竹内 私は、このさいたま市の旧浦和市出身です。父は会社勤めだったものの家はとても貧しく、子どもの頃から「成功したい」という気持ちが強かったですね。それで中学生になるとバンドを組んで、自分で作詞作曲もしていました。
 
矢部 プロを目指して活動していたのですか?
 
竹内 はい。当時は渋谷のライブハウスにもよく出ていました。でも、結局プロになることはできませんでしたね。
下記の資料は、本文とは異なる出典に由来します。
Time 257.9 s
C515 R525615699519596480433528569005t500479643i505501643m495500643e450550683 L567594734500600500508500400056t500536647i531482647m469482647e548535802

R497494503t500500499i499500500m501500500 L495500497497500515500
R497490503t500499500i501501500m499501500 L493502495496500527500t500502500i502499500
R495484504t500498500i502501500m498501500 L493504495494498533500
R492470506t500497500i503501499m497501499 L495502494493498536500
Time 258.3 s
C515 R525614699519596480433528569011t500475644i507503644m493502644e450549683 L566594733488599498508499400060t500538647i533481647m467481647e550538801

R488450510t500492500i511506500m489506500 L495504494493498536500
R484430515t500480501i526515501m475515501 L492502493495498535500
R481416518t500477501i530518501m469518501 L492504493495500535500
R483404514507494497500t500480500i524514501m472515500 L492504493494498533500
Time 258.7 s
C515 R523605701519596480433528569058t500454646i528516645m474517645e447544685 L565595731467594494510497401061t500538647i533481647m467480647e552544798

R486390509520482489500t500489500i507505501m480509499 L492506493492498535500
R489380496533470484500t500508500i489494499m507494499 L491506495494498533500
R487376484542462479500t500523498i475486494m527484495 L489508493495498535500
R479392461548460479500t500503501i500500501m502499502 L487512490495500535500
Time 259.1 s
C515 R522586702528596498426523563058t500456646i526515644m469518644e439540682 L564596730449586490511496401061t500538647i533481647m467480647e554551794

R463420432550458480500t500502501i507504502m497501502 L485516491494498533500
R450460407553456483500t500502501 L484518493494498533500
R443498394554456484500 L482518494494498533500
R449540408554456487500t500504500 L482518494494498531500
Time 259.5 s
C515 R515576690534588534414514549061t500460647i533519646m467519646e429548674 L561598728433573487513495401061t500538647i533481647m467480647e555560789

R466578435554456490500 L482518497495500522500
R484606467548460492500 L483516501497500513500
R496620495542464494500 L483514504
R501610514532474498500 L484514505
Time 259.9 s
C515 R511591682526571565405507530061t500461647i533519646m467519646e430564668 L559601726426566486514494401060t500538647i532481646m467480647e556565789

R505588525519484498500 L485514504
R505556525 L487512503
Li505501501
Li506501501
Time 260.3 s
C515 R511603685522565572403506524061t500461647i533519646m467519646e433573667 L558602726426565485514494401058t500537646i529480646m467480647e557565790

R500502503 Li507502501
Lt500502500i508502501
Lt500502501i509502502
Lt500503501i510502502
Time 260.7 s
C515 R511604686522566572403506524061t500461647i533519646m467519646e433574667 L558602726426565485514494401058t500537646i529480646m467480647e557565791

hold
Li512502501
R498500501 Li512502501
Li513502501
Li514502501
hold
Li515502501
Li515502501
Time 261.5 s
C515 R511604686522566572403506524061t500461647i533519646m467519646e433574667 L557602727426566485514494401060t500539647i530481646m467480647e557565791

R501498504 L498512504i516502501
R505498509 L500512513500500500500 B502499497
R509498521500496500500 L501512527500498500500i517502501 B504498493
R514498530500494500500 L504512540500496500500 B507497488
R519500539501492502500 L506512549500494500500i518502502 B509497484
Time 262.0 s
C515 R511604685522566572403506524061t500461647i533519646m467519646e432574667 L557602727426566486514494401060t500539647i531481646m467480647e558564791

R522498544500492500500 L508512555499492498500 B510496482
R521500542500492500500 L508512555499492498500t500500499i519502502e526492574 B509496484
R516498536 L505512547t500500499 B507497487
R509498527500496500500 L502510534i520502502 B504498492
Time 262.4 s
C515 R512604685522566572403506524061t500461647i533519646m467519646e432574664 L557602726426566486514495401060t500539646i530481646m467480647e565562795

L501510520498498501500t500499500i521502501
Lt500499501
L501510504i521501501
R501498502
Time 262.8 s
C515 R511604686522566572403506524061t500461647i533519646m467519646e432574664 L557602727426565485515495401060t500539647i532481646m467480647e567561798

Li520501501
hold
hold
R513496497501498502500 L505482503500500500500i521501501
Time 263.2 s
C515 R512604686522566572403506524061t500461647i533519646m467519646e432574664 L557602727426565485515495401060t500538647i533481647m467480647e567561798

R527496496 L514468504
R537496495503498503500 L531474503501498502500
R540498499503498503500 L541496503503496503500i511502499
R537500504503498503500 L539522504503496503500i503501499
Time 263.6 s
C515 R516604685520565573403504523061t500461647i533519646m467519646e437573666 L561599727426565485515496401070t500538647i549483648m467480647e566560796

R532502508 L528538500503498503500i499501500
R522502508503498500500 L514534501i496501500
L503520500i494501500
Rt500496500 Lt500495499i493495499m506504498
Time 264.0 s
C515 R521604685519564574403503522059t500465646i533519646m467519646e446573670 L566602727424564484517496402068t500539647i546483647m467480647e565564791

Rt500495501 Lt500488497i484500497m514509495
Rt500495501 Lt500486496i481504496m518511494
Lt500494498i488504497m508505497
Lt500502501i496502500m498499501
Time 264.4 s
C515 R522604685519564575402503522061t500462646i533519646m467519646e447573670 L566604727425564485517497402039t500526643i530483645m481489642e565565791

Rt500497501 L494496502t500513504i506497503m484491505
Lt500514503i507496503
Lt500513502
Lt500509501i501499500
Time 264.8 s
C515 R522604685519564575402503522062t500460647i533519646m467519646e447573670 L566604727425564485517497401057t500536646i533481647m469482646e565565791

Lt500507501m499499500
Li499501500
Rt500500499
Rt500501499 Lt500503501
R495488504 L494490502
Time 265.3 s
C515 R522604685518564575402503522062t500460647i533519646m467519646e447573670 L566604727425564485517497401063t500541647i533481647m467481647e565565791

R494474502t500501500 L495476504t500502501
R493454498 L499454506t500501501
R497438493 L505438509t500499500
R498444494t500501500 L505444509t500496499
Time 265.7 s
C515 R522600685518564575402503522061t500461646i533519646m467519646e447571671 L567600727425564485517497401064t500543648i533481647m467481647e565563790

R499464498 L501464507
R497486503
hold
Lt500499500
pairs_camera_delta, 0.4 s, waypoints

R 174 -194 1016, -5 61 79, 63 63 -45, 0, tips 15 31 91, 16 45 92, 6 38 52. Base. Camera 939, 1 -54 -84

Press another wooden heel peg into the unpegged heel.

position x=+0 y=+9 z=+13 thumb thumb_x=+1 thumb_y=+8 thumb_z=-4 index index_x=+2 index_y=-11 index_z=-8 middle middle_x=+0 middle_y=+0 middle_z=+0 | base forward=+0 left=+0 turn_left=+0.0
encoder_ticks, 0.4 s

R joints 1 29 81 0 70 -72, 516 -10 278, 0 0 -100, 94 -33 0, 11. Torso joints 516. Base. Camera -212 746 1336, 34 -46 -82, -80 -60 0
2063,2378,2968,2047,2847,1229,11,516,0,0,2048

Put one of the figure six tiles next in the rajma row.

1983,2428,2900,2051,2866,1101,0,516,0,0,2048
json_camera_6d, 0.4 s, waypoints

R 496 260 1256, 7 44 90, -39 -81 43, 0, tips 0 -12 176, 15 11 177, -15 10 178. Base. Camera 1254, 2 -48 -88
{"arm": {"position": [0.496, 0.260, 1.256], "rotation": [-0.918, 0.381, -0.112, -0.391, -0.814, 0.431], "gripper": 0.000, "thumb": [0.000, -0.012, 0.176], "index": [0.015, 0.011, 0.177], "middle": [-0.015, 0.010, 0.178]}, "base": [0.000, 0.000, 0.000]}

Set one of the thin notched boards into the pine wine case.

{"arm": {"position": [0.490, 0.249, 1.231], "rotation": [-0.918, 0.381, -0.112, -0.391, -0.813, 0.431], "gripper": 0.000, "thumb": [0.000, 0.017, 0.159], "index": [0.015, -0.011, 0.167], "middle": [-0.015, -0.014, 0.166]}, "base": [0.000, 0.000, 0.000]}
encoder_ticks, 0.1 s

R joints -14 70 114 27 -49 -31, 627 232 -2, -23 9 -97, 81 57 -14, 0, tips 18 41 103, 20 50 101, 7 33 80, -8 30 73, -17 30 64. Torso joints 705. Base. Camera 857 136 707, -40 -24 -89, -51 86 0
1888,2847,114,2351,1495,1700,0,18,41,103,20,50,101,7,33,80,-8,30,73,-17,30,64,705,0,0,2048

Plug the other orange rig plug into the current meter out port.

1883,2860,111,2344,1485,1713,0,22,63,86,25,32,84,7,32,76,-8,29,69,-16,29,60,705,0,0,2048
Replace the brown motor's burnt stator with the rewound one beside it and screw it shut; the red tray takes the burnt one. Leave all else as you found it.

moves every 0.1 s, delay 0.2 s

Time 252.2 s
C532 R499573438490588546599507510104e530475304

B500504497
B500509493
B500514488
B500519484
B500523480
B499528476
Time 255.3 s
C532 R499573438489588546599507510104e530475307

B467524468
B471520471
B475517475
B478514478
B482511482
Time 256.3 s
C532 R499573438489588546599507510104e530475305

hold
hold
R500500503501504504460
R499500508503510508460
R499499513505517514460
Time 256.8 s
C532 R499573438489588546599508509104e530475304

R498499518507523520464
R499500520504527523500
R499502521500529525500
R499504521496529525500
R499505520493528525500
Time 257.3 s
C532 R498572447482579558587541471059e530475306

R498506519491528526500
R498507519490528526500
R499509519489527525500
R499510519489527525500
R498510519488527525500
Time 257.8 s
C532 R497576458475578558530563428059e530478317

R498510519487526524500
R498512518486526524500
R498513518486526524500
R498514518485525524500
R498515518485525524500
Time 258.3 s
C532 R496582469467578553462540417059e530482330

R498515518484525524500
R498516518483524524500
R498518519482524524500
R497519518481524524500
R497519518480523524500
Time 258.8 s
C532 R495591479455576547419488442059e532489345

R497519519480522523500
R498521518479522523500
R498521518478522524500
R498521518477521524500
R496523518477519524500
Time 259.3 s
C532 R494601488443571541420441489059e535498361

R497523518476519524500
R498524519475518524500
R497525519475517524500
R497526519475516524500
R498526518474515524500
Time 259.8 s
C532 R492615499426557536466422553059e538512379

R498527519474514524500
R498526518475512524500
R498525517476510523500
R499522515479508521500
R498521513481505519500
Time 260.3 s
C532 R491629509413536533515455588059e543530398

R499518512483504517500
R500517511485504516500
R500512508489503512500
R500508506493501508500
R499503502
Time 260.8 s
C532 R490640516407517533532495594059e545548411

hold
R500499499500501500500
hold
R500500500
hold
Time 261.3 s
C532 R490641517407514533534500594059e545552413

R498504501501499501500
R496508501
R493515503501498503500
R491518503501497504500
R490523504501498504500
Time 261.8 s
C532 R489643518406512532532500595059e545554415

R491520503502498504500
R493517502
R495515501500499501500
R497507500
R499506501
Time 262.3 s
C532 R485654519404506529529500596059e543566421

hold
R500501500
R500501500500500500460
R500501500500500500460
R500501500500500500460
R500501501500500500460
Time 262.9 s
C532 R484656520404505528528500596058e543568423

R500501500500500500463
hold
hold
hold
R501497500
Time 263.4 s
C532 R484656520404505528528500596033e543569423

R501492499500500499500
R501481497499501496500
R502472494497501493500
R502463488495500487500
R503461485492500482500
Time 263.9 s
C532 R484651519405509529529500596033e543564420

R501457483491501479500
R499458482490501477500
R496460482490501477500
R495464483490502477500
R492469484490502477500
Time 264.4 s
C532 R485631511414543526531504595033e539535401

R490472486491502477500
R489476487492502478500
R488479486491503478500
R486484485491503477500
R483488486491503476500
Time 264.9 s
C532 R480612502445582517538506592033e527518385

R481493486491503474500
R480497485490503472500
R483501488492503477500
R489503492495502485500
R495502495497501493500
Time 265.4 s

23歳のときに、中学生の頃から交際していた今の妻と結婚し、すぐに子どもが生まれたので、「ちゃんと生活しなければ」と音楽の道は諦めました。
 
矢部 でもその決断があったからこそ、今があるわけですよね。
 
竹内 その通りですね。もともと親戚が電気工事会社を経営していて、私も電気をいじるのが大好きだったんですよ。だから音楽をやめたとき、「仕事にするなら電気だ!」と思って地元の電気会社に勤めたんです。
 
矢部 成功したいというお気持ちが強かった竹内社長ですから、やはり独立願望も早くからあったのでしょうか。
 
竹内 いや、それはちょっと違って、勤めていた頃はいつか独立しようとか、社長になろうという気はまったくありませんでした。実は、建設会社の社長である妻の父が、体調を悪くして余命宣告を受けて・・・。それなら自分が義理の兄と後を引き継ごうと決心し、勤務先を退社しました。ところが、廃業にする方向に進んでいたんです。だからといって、送別会まで開いてくれた前の会社には戻れない。それで仕方なく起業したのが、独立の理由なんです(笑)。しかも、仕事をいただける話が5社ありましたので連絡すると、今はお抱えの業者がいるのでと断られ、結局何もないところから始まりました。